6) I padroni sfruttatori della classe operaia per ottenere il profitto, rischiano. L’impiegato pubblico no. Costruisco porte blindate, arrivano i sistemi antiallarme e perdo il mercato. Se confrontiamo la lista delle 500 maggiori imprese americane del 1955 con la lista del 2019 vedremo che solo il 10% delle aziende ha resistito, il che significa che 9 grandi aziende su 10 a distanza di 70 anni non sono più tali. E’ un ricambio che consente di capire come funziona l’economia di mercato e la concorrenza. Questo dato va messo in relazione con l’idea di progresso che attiene al miglioramento delle condizioni di vita. Nell’Europa medioevale la speranza di vita era 30 anni, nel Novecento tra le due guerre, attorno ai 55 anni, oggi in Europa occidentale veleggiamo sugli 81/82 anni. Negli ultimi 250 anni abbiamo avuto a disposizione infinitamente più cose (beni e servizi) di quanti ne avessero i nostri nonni, e collaboriamo con molte più persone che non conosciamo, senza avere scopi comuni ma solo sulla base delle reciproche convenienze.

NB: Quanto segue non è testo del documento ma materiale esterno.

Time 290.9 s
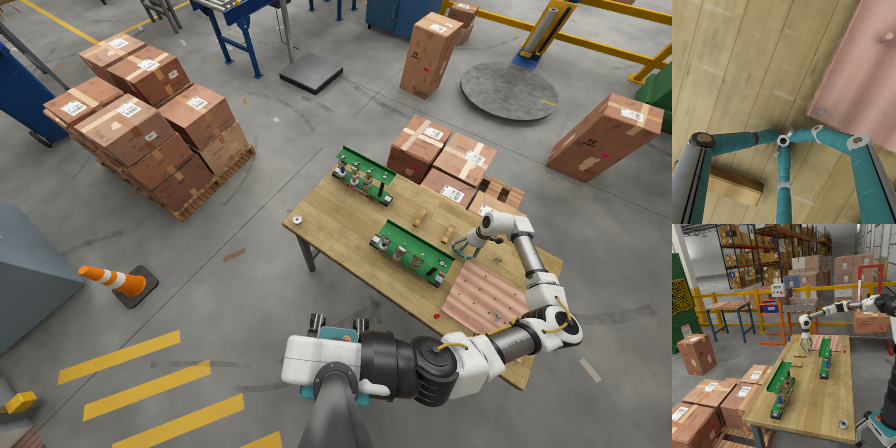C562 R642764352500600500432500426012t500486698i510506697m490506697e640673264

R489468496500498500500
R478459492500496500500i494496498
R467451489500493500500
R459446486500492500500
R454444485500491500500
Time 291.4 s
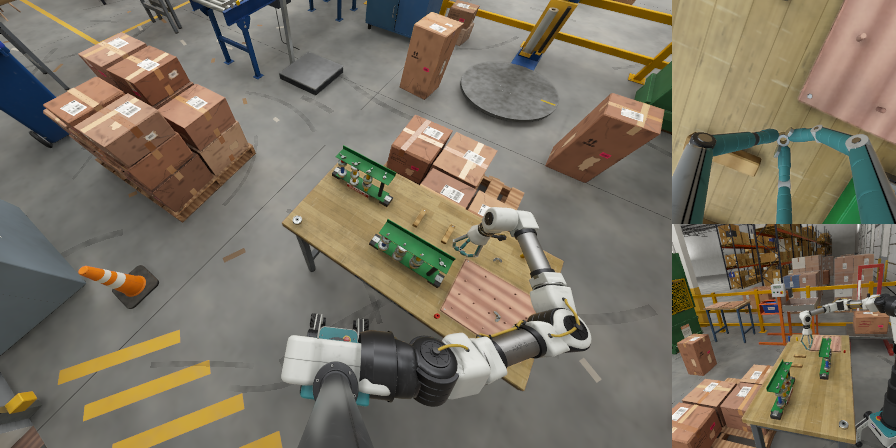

Vedo che molti pensano (senza dirti come) che lo Stato sia capace di scelte migliori di quelle che si fanno nel mercato. Ormai i valori culturali vanno in questa direzione e si comincia pure a capire perchè questo avvenga. Il sistema capitalista ci ha consentito una mobilità inimmaginabile (attraverso mezzi sempre più veloci) e così abbiamo perduto i punti di riferimento che avevamo nelle società tradizionali. Sono venute meno antiche certezze per cui ciascuno di noi cerca una compensazione entrando a far parte di qualcosa di più grande. Sia un movimento rivoluzionario oppure un’associazione religiosa, una causa politica o un comitato per il no, si tenta di radicarsi di nuovo in qualcosa perchè la nostalgia del paesello persiste sempre davanti all’alienazione della grande metropoli.